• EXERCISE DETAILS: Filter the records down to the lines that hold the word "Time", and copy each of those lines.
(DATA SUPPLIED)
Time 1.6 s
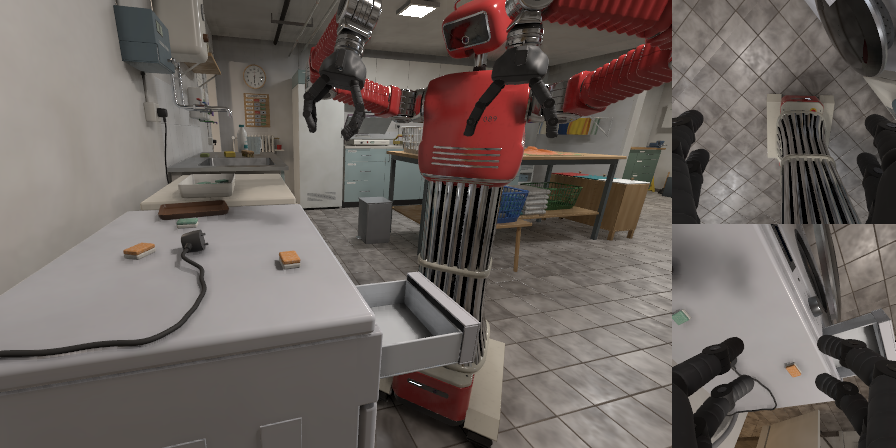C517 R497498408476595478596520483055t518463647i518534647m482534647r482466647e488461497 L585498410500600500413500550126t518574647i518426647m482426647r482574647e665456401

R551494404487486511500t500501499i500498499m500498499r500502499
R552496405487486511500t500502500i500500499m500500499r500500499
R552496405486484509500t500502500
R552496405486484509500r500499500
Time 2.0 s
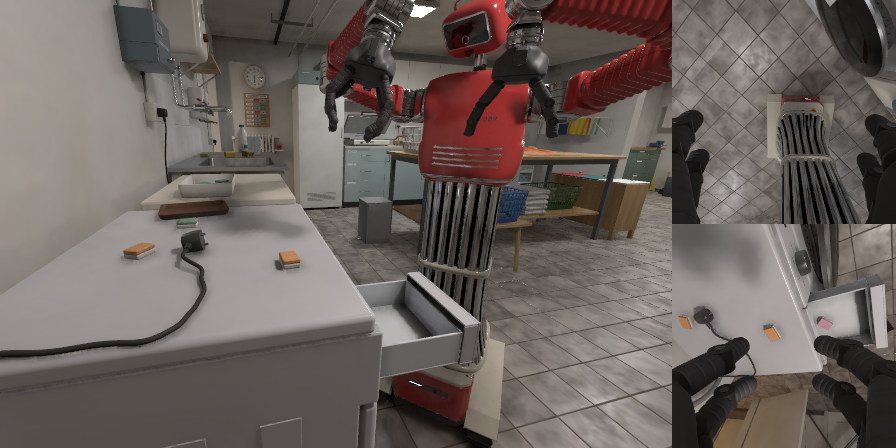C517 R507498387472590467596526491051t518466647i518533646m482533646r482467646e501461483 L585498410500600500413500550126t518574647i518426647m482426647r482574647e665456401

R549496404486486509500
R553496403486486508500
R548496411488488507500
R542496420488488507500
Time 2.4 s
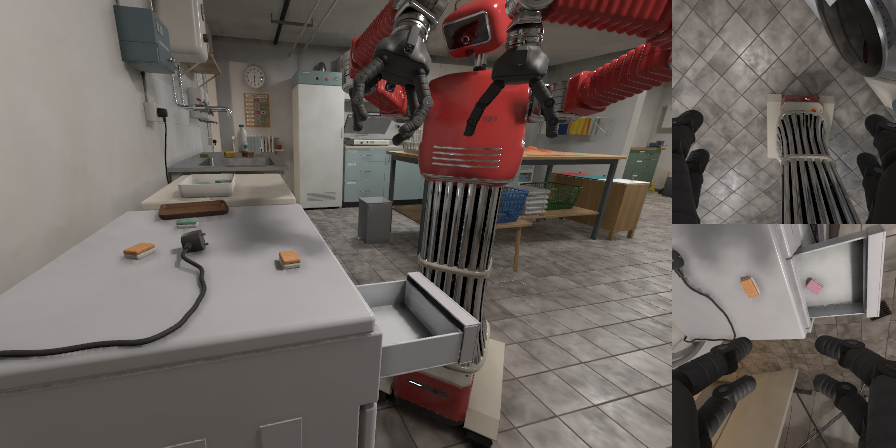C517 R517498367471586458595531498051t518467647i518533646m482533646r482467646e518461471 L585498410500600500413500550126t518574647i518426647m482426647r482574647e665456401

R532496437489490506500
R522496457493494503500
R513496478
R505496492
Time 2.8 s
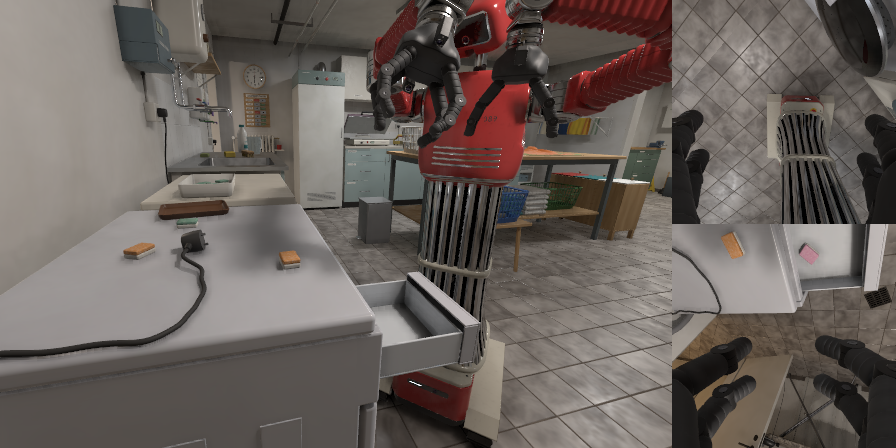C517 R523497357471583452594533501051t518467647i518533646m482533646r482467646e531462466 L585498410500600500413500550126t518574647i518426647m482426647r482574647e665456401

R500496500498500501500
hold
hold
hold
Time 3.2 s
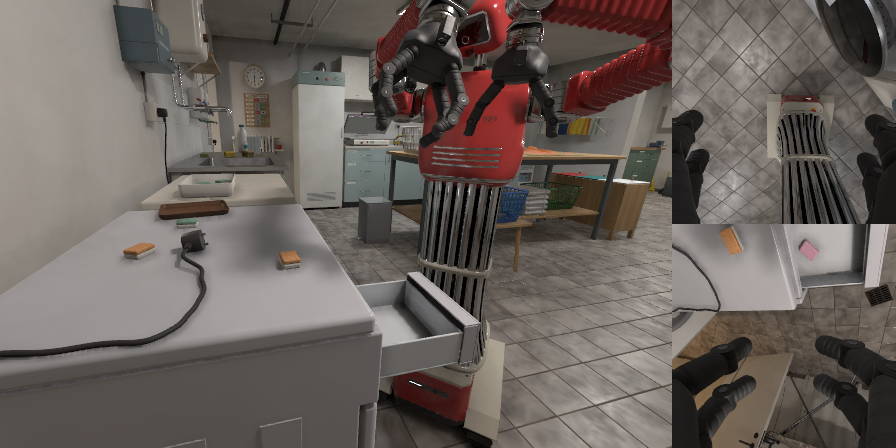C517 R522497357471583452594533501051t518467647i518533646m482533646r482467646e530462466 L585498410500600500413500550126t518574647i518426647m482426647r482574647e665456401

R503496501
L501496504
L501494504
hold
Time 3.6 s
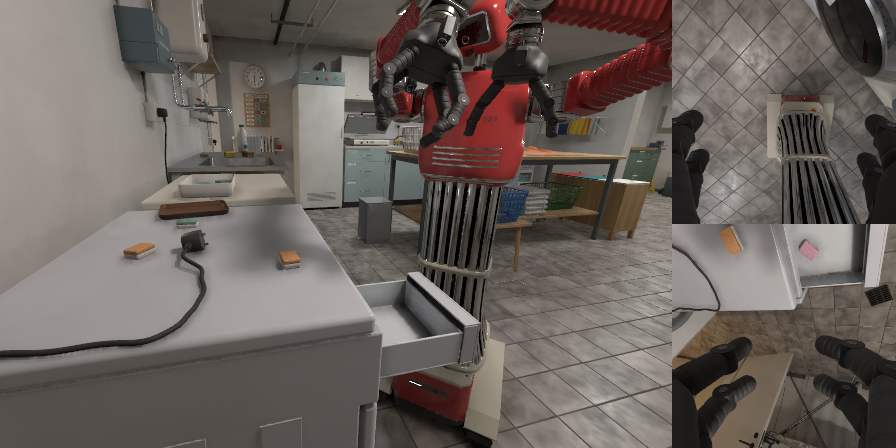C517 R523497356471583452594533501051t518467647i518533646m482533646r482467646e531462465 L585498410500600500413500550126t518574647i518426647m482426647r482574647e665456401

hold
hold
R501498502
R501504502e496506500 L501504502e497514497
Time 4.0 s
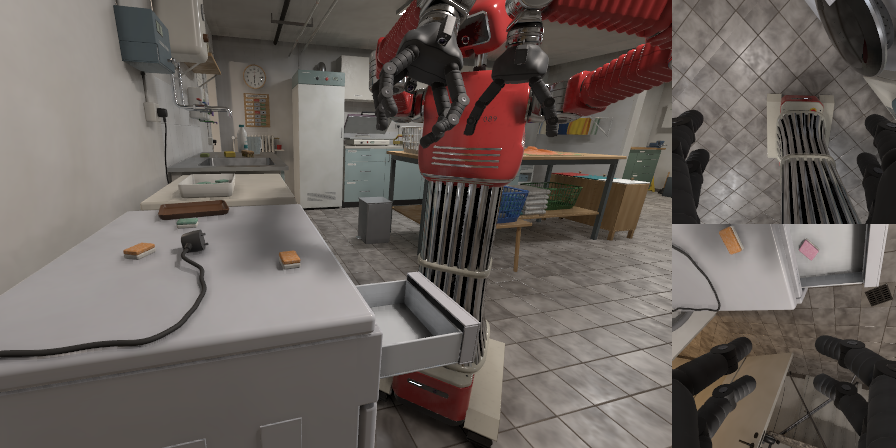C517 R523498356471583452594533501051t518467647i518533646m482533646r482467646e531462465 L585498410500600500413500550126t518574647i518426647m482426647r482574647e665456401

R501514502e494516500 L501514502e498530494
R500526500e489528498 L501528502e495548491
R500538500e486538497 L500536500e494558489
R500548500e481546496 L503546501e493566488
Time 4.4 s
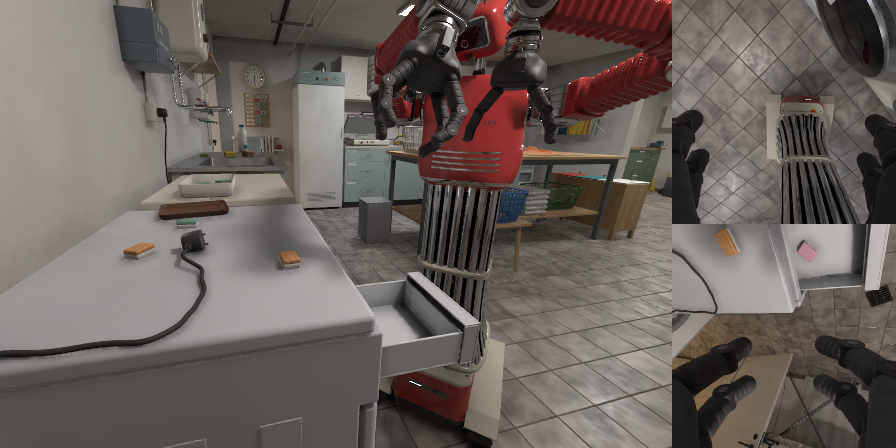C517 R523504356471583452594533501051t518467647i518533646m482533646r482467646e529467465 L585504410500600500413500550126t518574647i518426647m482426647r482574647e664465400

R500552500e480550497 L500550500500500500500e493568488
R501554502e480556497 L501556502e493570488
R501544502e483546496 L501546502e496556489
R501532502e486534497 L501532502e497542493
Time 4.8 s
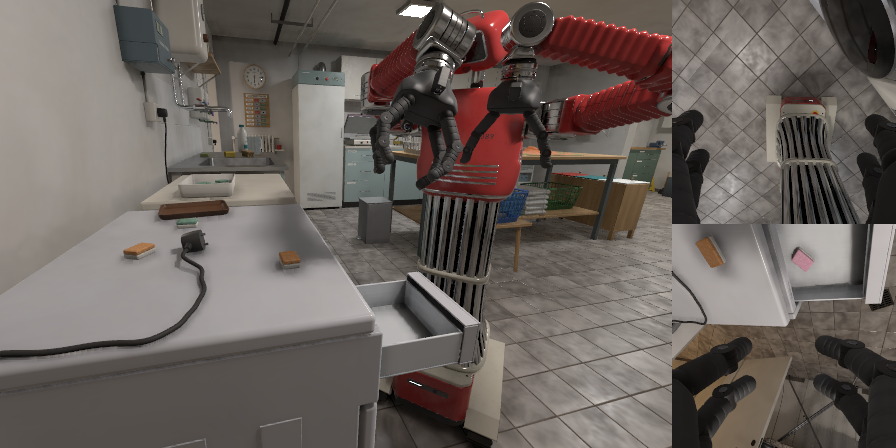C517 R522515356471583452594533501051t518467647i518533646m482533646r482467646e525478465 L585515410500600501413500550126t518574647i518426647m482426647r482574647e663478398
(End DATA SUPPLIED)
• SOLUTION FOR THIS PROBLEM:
Time 1.6 s
Time 2.0 s
Time 2.4 s
Time 2.8 s
Time 3.2 s
Time 3.6 s
Time 4.0 s
Time 4.4 s
Time 4.8 s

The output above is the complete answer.